Code Retrieval for MILP Instance Generation
Tianxing Yang, Huigen Ye, Hua Xu
TL;DR
MILP solvers, especially learning-based ones, require large, high-quality MILP instance data, which is scarce and often class-specific. The authors reformulate MILP Instance Generation as MILP Code Generation, building a large MILP library via MILP-Evolve, and train a contrastive MILP embedding model to derive MILP-EmbedSim, a cross-scale similarity metric. They then deploy MILP-Retrieval, a training-free code-retrieval pipeline that locates and executes generation code to produce new MILP instances similar to a target, enabling unified multi-class generation. Empirically, MILP-Retrieval outperforms baselines on both MILP Code Generation and MILP Instance Generation tasks, offering a scalable, interpretable and efficient path to generating data for learning-based MILP solvers.
Abstract
Mixed-Integer Linear Programming (MILP) is widely used in fields such as scheduling, logistics, and planning. Enhancing the performance of MILP solvers, particularly learning-based solvers, requires substantial amounts of high-quality data.
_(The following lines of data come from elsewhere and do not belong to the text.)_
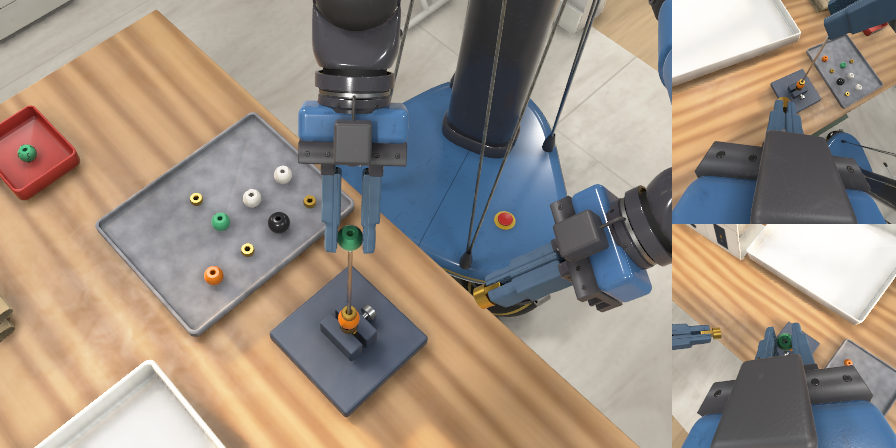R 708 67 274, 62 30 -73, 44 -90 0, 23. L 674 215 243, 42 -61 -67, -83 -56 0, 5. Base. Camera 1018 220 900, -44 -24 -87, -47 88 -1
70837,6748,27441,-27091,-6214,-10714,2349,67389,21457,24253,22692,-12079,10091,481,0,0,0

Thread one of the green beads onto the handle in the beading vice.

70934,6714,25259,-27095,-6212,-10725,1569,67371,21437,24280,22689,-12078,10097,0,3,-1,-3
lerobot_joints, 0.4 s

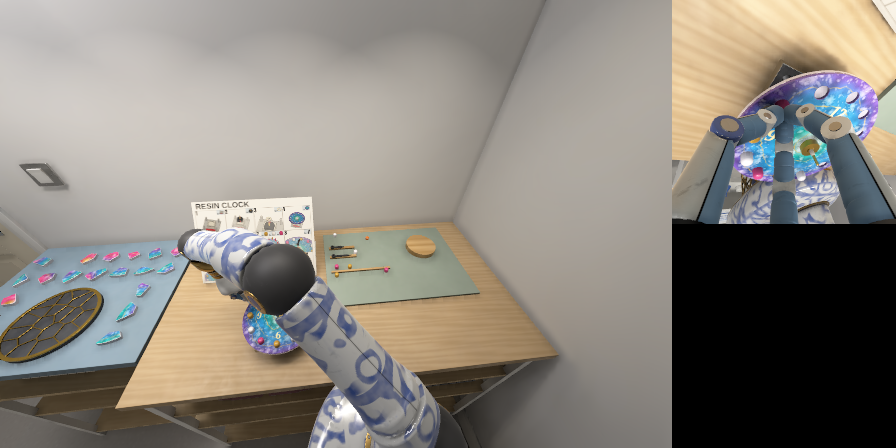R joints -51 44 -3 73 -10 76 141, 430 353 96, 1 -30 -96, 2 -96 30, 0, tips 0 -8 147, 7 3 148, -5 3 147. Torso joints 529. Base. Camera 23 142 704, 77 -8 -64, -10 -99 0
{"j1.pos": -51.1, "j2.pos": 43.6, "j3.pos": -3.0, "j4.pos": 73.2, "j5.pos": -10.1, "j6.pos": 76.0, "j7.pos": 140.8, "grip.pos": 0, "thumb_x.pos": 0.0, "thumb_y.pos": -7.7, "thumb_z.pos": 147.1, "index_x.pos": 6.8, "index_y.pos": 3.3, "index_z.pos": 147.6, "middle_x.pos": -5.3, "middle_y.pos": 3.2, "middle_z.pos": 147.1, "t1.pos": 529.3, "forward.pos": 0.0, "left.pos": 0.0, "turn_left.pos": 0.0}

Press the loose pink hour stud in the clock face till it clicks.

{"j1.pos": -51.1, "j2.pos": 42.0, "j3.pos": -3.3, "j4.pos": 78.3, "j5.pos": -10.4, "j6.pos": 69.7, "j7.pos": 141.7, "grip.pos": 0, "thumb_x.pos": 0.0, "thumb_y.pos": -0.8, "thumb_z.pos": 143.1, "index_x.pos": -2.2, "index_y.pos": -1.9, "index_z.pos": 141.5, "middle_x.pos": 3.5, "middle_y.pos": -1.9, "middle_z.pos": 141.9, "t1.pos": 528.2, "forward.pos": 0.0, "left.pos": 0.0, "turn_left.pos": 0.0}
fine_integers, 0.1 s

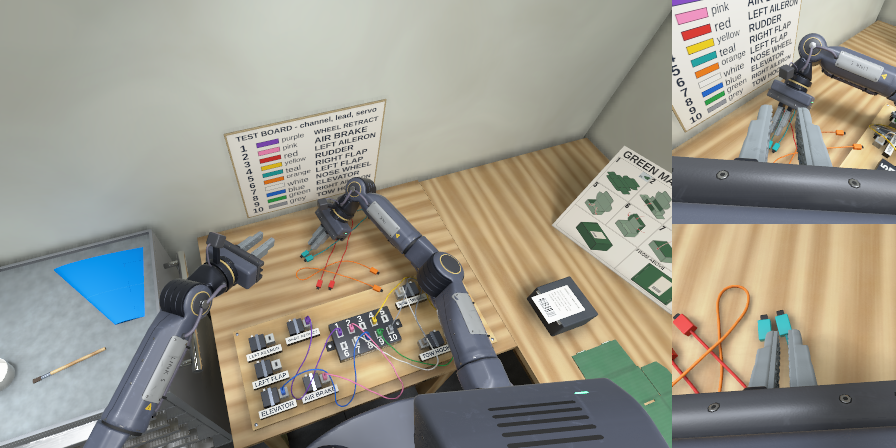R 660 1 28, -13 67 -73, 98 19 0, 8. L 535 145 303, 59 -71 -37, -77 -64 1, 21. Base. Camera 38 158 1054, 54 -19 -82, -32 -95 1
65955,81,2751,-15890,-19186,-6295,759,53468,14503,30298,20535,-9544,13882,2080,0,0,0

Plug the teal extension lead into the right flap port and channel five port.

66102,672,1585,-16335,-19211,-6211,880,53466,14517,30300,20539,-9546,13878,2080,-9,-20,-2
However, existing methods for MILP instance generation typically necessitate training a separate model for each problem class and are computationally intensive when generating new instances. To address these limitations, we reformulate the MILP Instance Generation task as MILP Code Generation task, enabling efficient, flexible, and interpretable instance generation through code. Since MILP instances generated from code can vary significantly in scale, we introduce MILP-EmbedSim, a new similarity metric that accurately measures the similarity between instances of varying sizes within the same problem class. Leveraging this metric, we propose MILP-Retrieval, a pipeline that retrieves generation code from library to produce MILP instances highly similar to target instance. MILP-Retrieval outperforms baselines in both MILP Code Generation and Instance Generation tasks, provides a novel perspective on MILP instance generation and opens new possibilities for learning-based solvers.